I brought him and his math to the kitchen table to see if I could help.  He was crying.  After attempting to explain how to work the series of problems, I realized something else needed to be done.  The math problems weren’t the problem.  He knew how to do them but wasn’t trying.

He kept saying between sobs, “It’s too hard.”

Finally I said, “Lincoln, go get on my bed.”

That’s not what children in my home desire to hear.  I let him sit alone for a while while I finished some other things.  My thoughts were mixed.

“Should I discipline?  What form of discipline?  He knows what to do and is refusing to do it.  He’s an 8 year old boy whose heart is in the tree outside while his body is being forced to sit at the kitchen table and do math.  Was I any different at this age?  His thinker is done thinking for today.  What to do?  What to do?”

Still unsure what to say or do, I went to him.  Prayers were whispered from me to God as I asked for wisdom.

In the end, I decided to give him a stern talk; a man to man talk if you will.  I told him that tears were unacceptable unless something was bleeding.  Crying over math wasn’t going to be allowed.  It might be difficult at times but crying over didn’t help and wouldn’t be tolerated.  I told him I thought he was able to do the work and wasn’t applying himself.

“Son, if I you learnt to give up and quit over a simple thing like math, you learning a bad habit.  There will be many more difficult things in life you will need to face.  If you can’t handle a few math problems without crying, you will have a hard time in life.  If I didn’t love you, I wouldn’t care if you cried about math and gave up.  But I love you enough to help you become a man who doesn’t quit so easily.”

I encouraged him as best I could to go back to the kitchen table and finish the problems, then we prayed together.  The problems didn’t take him long to complete once he set his mind to the task.

This talk didn’t cure him of being distracted from school work and won’t teach him to never give up.  At least not this talk alone.  It is one of many such talks we will have and the lesson of persistence will come in many forms.
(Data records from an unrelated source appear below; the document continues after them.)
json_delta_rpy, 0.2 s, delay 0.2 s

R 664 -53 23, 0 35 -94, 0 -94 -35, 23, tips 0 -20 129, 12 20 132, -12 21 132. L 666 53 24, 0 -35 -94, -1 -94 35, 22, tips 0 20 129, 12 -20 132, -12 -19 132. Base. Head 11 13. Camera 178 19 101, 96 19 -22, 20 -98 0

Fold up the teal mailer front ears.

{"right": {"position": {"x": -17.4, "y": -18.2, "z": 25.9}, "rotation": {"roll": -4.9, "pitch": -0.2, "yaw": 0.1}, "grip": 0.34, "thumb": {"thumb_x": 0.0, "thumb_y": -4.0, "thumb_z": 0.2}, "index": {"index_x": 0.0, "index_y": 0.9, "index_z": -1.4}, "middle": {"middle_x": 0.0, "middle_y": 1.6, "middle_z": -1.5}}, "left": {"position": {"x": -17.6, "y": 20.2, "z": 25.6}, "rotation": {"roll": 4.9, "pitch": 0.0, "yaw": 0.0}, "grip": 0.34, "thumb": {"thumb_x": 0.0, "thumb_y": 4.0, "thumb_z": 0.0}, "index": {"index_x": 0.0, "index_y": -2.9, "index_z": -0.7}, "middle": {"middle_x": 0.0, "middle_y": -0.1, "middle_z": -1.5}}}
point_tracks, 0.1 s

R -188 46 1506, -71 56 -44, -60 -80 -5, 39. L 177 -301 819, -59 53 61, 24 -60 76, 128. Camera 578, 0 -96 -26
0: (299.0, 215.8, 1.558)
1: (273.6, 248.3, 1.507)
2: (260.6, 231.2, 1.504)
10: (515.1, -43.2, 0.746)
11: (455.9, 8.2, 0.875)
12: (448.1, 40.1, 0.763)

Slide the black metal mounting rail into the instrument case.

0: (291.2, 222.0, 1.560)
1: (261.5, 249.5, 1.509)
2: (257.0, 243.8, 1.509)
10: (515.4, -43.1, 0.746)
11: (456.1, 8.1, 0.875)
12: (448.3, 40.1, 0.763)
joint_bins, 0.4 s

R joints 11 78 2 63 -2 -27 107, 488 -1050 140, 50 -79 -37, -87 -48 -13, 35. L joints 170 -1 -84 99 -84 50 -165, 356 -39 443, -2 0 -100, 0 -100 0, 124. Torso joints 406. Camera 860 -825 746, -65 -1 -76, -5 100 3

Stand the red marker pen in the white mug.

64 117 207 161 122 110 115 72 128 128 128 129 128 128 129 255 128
This occasion reminded me of the book Never Quit.  My father bought if for me when I was about the same age as my son is now.  I don’t recall the particular reason for the purchase.  Maybe I was having a hard time in school.  I do remember enjoying the book, and I have kept it all these years.

More than the book itself, I remember my dad teaching me to never quit.  He probably told me many times and in many ways; I remember one particular time.  That one time made an impression on me.  The Never Quit book and various other tales of persistence certainly added to the formation of my character, but what I recall most is learning the lesson of never quitting from my dad.

Years from now, I hope my son remembers the story of Glenn Cunningham.  And I hope he recalls that I loved him enough to teach him this lesson – when the math gets tough the tough get to doing math.